Just so you know, the starting point here isn’t ‘raw data’, strictly speaking. The fraction of radioactive carbon-14 remaining (as determined by the science) first needs to be adjusted to its effective 1950 value so that it can be cross-referenced against the various historical calibration tables, such as “IntCal09″ etc. The “corrected fraction” value is therefore the fraction of radioactive carbon-14 that would have been remaining in the sample had it been sampled in 1950 rather than (in this case) 2009. Though annoying, this pre-processing stage is basically automatic and hence largely unremarkable.
So, the (nearly) raw Voynich data looks like this:
Folio / language / corrected fraction modern [standard deviation]
f8 / Herbal-A / 0.9409 [0.0044]
f26 / Herbal-B / 0.9380 [0.0041]
f47 / Herbal-A / 0.9389 [0.0041]
f68 / Cosmo-A / 0.9338 [0.0041]
What normally happens next is that these corrected fraction data are converted to an uncalibrated fake date BP (‘Before Present’, i.e. years before 1950), based purely on the theoretical radiocarbon half-life decay period: for example, the f8 sample would have an uncalibrated radiocarbon date of “490±37BP” (i.e. “1460±37″).
However, this is a both confusing and unhelpful aspect of the literature because we’re only really interested in the calibrated radiocarbon dates, as read off the curves painstakingly calibrated against several thousand years of tree rings; so I prefer to omit it. Hence in the following I stick to corrected fractional values (e.g. 0.9409) or their straightforward percentage equivalents (e.g. 94.09%): even though these are equivalent to uncalibrated radiocarbon dates, I feel that mixing two different kinds of radiocarbon dates within single sentences is far too prone to confusion and error. It’s hard enough already without making it any harder.
The problem with the calibration curves in the literature is that they aren’t ‘monotonic’, i.e. they kick up and down. This means that many individual (input) radiocarbon fraction observations end up yielding two or more parallel (output) date ranges, making using them as a basis for historical reasoning both tricky and frustrating.
Yet as Greg Hodgins described in his Frascati talk, radiocarbon daters are mainly in the business of disproving things rather than proving things.

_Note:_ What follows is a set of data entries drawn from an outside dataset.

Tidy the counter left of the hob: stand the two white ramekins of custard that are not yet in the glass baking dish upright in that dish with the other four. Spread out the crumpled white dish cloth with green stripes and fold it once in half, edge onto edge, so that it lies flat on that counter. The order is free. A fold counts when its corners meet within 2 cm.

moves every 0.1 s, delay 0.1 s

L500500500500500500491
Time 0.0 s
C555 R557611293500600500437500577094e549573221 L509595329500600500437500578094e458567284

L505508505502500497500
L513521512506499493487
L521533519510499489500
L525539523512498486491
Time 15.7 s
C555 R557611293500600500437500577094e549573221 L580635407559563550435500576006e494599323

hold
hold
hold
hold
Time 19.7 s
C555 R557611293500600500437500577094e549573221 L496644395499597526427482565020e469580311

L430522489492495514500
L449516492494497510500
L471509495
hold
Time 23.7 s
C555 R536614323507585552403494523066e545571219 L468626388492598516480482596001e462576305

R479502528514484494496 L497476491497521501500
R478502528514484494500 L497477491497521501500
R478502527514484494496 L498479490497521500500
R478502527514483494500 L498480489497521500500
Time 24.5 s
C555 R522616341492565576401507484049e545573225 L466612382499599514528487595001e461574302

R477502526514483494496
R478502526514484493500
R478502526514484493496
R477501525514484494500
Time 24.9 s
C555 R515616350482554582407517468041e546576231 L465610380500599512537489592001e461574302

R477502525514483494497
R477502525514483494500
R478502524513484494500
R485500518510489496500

In this case, you might say that all radiocarbon dating has achieved is to finally disprove Wilfrid Voynich’s suggestion that Roger Bacon wrote the Voynich Manuscript… an hypothesis that hasn’t been genuinely proposed for a couple of decades or so.
Of course, Voynich researchers are constantly looking out for ways in which they can use or combine contentious / subtle data to build better historical arguments: and so for them radiocarbon dating is merely one of many such datasets to be explored. In this instance, the science has produced four individual observations (for the four carefully treated vellum slivers), each with its own probability curve.
The obvious desire here is to find a way of reliably combining all four observations into a single, more reliable, composite meta-observation. The two specific formulae Greg Hodgins lists for doing this are:-
So, I built these formulae into a spreadsheet, yielding a resultant composite fractional value for all four of 0.93779785, with a standard deviation of 0.004169. I’m pretty certain this yields the headline date-range of 1404-1438 with 95% confidence (i.e. ±2 sigma) quoted just about everywhere since 2009. But… is it valid?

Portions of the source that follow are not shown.